Before we finish up here, let’s take a look at how many observations were removed from our DataFrame as a percentage because we considered them to be outliers based on SalePrice.

We can use a prompt such as:

Calculate the percentage of observations removed between #data and #data_without_outliers

# Calculate the number of observations in the original and filtered DataFrames original_count = len(data) filtered_count = len(data_without_outliers) # Calculate the number of removed observations removed_count = original_count - filtered_count # Calculate the percentage of observations removed percentage_removed = (removed_count / original_count) * 100 # Display the percentage print(f"Percentage of observations removed: {percentage_removed:.2f}%")

PyCharm tells us that 5.67% of observations have been removed.

As I mentioned earlier, if you are keeping your outliers, consider using summary values less prone to being affected by outliers such as the median and interquartile range. You might consider using these measurements to form your conclusions when you’re working with datasets that you know contain outliers that you’ve not removed because they are relevant to the population you’ve defined and the conclusions you want to draw.

Missing values

The fastest way to spot missing values in your dataset is with your summary statistics. As a reminder, in your DataFrame, click Show Column Statistics on the right-hand side and then select Compact. Missing values in the columns are shown in red, as you can see here for Lot Frontage in our Ames housing dataset:

There are three kinds of missingness that we have to consider for our data:

  • Missing completely at random
  • Missing at random
  • Missing not at random
Missing completely at random

Missing completely at random means the data has gone missing entirely by chance and the fact that it is missing has no relationship to other variables in the dataset. This can happen when someone forgets to answer a survey question, for example. 

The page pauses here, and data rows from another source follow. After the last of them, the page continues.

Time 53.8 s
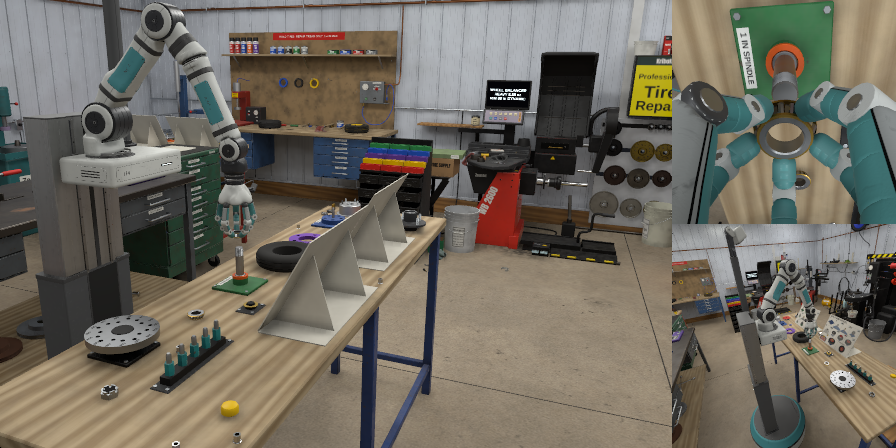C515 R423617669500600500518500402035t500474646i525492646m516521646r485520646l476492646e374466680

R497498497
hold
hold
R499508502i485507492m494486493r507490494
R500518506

Data that is missing completely at random is rare, but it’s also among the easiest to deal with. If you have a relatively small number of observations missing completely at random, the most common approach is to delete those observations because doing so shouldn’t affect the integrity of your dataset and, thus, the conclusions you hope to draw. 

Missing at random

Missing at random has a pattern to it, but we’re able to explain that pattern through other variables we’ve measured. For example, someone didn’t answer a survey question because of how the data was collected.

Consider in our Ames housing dataset again, perhaps the Lot Frontage variable is missing more frequently for houses that are sold by certain real estate agencies. In that case, this missingness could be due to inconsistent data entry practices by some agencies. If true, the fact that the Lot Frontage data is missing is related to how the agency that sold the property gathered the data, which is an observed characteristic, not the Lot Frontage itself. 

When you have data missing at random, you will want to understand why that data is missing, which often involves digging into how the data was gathered. Once you understand why the data is missing, you can choose what to do. One of the more common approaches to deal with missing at random is to impute the values. We’ve already touched on this for implausible values, but it’s a valid strategy for missingness too. There are various options you could choose from based on your defined population and the conclusions you want to draw, including using correlated variables such as house size, year built, and sale price in this example. If you understand the pattern behind the missing data, you can often use contextual information to impute the values, which ensures that relationships between data in your dataset are preserved.  

Missing not at random

Finally, missing not at random is when the likelihood of missing data is related to unobserved data. That means that the missingness is dependent on the unobserved data. 

One last time, let’s return to our Ames housing dataset and the fact that we have missing data in Lot Frontage. One scenario for data missing not at random is when sellers deliberately choose not to report Lot Frontage if they consider it small and thus reporting it might reduce the sale price of their house. If the likelihood of Lot Frontage data being missing depends on the size of the frontage itself (which is unobserved), smaller lot frontages are less likely to be reported, meaning the missingness is directly related to the missing value.

Visualising missingness

Whenever data is missing, you need to establish whether there’s a pattern. If you have a pattern, then you have a problem that you’ll likely have to address before you can generalize your data. 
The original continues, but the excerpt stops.